Data Storage Algorithms

Storage of data algorithm " repository, structured journal " from the sandbox

As a rule, if you are developing data storage systems, such as a file system or database, one of the main problems is how to store data on a disk. In design, you must take care of a number of tasks. For example, the allocation of space for objects you're going to keep. Also on data indexing, so that you don't have to worry about what's going on when you want to expand the existing facility (e.g. adding data to the file) and the fragmentation that occurs when old objects are removed and new ones take their place. All of this leads to a lot of difficulties, and solving frequent buggs, or it's not good enough.
The method of structured storage takes over all these questions. It appeared in the 1980s, but there has been a recent increase in the use of this method as a method of storage in databases.
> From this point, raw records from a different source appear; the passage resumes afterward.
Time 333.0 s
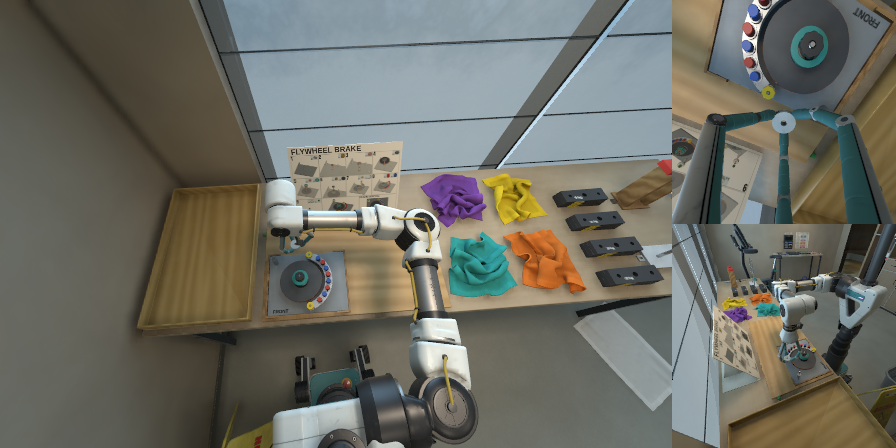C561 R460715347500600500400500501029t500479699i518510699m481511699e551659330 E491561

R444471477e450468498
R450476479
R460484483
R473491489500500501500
In its initial application of the file system, it suffers from certain deficiencies that prevent widespread proliferation, but as we see it, they are not so important for the DSB, and a structured warehouse magazine has added value to the database.
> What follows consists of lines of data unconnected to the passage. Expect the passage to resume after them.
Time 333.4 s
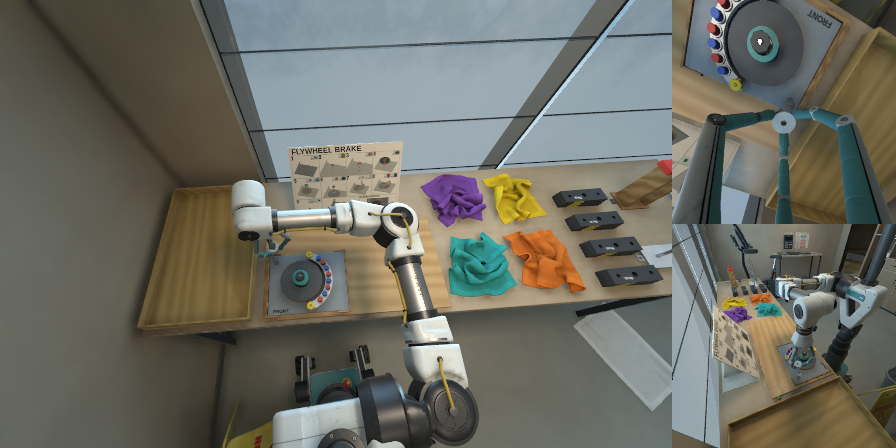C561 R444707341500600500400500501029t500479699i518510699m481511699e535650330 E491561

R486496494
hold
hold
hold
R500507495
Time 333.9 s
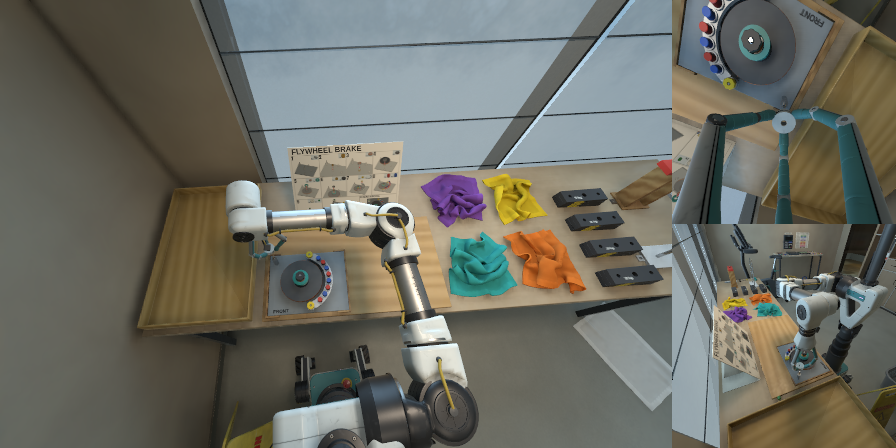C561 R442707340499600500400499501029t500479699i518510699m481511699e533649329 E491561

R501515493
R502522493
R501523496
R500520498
The basis for the organization of a structured data repository system, as the name indicates, is a magazine, that is, everything is done through a consistent recording of data. Every time you have new records, instead of finding a place for him on the CD, you just add it at the end of the magazine. Data induction is done by processing metadata: metadata is also updated in the journal. This may seem ineffective, but on the disk of index structure, B-derives tend to be very broad, so the number of index knots we need to be updated with each record is usually very small. Let's see a simple example. We will begin with magazines containing only one data element, as well as the node index, which refers to it:

It's okay. Now let's say we want to add a second element. We add a new element at the end of the magazine and an updated version of the index:

The reference record with the index (A) is still in the file, but it is no longer in use: it has been replaced by a new entry A', which relates to the original copy of the Foo, as well as to the new recording of Bar. When you want to read from our file system, we find an index of the root node and use it as it would be in any other system.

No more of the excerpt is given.